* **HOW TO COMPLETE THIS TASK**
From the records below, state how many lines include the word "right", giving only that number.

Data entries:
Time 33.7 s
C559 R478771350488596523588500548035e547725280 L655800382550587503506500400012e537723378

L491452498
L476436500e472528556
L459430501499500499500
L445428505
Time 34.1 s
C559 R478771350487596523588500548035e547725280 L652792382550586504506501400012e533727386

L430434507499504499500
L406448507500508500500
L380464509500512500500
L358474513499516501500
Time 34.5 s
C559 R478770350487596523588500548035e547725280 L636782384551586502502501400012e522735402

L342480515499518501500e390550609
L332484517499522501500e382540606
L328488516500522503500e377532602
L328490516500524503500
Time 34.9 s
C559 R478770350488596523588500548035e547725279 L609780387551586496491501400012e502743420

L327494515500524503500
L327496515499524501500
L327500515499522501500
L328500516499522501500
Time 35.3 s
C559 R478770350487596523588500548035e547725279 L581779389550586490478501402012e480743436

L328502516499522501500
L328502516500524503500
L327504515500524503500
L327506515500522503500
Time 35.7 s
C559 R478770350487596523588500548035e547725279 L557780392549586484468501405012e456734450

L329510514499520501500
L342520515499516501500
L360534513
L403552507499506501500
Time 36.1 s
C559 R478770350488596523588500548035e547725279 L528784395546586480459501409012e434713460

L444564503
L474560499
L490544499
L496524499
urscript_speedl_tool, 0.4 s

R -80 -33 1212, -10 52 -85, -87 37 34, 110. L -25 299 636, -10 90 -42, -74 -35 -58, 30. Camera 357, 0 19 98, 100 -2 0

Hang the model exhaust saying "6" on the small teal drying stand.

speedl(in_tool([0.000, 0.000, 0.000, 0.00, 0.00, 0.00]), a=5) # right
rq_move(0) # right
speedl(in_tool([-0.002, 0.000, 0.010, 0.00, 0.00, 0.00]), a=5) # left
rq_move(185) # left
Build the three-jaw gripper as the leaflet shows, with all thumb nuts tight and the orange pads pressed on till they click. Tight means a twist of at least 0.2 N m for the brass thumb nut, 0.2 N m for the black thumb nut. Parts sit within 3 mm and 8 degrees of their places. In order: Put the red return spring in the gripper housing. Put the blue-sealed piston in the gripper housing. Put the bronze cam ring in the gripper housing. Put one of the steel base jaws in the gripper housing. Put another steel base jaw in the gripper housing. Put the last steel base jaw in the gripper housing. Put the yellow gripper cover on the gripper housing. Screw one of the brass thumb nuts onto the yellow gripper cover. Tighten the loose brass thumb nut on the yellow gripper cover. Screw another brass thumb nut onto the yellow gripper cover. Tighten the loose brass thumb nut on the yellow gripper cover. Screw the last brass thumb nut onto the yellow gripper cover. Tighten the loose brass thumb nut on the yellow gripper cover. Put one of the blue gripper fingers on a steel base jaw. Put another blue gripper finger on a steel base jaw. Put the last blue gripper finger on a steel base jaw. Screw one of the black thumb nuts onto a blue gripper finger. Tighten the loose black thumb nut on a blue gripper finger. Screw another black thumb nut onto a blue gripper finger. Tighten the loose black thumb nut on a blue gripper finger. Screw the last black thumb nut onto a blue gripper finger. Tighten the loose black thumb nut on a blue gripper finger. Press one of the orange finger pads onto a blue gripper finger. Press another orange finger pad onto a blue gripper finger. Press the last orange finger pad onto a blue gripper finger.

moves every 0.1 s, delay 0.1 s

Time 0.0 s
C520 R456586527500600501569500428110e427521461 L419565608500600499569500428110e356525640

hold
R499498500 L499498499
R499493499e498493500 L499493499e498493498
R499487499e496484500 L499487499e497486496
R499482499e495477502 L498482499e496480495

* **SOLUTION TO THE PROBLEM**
2